An aggressive player (they're ALL aggressive players at this point!) raises my blind for the 4th time in a row. I've given it up every time so far.

I've got 64s.

I re-raise all-in.

Hey, I've got 1/4 of my stack out there, and I don't want to try to come back from 36k against these 200k stacks! If he's got two big cards (where I put him), I'm only a 60-40 dog! LET'S GAMBLE!

Thoughts?

(Results: He had 55. I actually had the lead on the turn, when the board showed 77KK, but a 5 hit the river, and I was done. The chatbox exploded, where it was decided unanimously that it was the worst play they ever saw.)

GuidoSarducci
05-03-2004, 12:55 PM
I never leave chat on. I have yet to find anything constructive being said in in-game chat...

I do have to say, though, all in with 64s when you're not dead yet isn't exactly what I'd call a steller call. You weren't dead yet...

Remember, chip and a chair!

youtalkfunny
05-03-2004, 01:30 PM
[ QUOTE ]
You weren't dead yet...

[/ QUOTE ]

I was dead, I just wasn't lying down. /images/graemlins/smile.gif

Greg (FossilMan)
05-03-2004, 09:55 PM
Worst play they ever saw? No chance. Too many really horrible plays out there for this to be the worst.

Was it a bad play? Yes. If he had mini-raised, then you could've called preflop, and bet any and every flop. Because in this fact pattern you can bet enough and at a time where he reasonably might fold. By raising preflop, you guaranteed a call, and it's a call by a hand that is beating you about 98% of the time.

You would've been MUCH better off to have raised all-in UTG in the prior hand.

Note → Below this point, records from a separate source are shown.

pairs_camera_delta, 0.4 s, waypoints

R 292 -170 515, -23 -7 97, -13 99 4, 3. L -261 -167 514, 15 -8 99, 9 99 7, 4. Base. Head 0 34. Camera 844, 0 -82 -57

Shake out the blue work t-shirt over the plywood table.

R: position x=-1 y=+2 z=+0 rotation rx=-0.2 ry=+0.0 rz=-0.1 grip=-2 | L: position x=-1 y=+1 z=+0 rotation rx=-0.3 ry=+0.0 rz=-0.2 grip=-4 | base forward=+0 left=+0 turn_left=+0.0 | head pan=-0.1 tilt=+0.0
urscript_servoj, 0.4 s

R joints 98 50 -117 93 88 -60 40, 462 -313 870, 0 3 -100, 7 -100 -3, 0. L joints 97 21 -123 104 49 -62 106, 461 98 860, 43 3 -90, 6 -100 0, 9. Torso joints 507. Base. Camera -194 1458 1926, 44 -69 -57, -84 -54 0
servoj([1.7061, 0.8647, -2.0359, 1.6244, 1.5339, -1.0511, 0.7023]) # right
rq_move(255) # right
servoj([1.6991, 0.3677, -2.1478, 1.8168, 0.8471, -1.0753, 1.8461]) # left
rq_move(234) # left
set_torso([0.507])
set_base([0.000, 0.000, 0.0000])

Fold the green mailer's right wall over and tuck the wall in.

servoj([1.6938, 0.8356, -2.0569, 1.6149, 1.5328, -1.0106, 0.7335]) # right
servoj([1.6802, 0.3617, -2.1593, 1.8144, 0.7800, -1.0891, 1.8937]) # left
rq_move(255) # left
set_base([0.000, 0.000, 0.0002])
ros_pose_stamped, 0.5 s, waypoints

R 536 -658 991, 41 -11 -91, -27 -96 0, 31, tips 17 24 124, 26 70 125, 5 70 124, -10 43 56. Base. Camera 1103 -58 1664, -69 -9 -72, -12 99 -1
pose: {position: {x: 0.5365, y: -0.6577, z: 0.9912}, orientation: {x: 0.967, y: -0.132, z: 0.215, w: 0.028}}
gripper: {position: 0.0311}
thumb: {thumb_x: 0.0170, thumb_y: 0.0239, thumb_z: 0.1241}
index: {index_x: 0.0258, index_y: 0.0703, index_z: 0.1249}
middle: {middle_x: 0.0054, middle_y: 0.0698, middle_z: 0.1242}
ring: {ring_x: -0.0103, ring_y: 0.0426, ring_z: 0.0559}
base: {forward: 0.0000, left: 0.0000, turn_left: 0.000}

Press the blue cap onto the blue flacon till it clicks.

Later, Greg Raymer (FossilMan)

youtalkfunny
05-03-2004, 11:29 PM
That's probably the best advice I've ever received in a post.

Thanks, Greg.

youtalkfunny
05-04-2004, 03:04 AM
I just looked at the hand history.

Funny how we tend to remember "facts" to make us look better.

I had 60k (not 50k), the blinds were only 3k-6k (not close to 6k-12k), and the initial raise was enough to set me all-in.

Man, I made a horrible play!

I guess that:

--his huge raise screamed weakness to me;

--I was tired!

--I was panicky, because I was falling behind, and didn't want to fall further behind.

Same thing happened a few months ago, in a WPT super-sat. I got real close, then started stumbling, and didn't want to be a short stack, so I risked going broke, just to return to the comfort zone of having a big stack.

I've got to work on that.

Tonight's results? 402 players, top 45 get paid, I bust out in 56th.

Same thing. "Give me a big stack, or give me death!" I've got to learn how to play a small stack.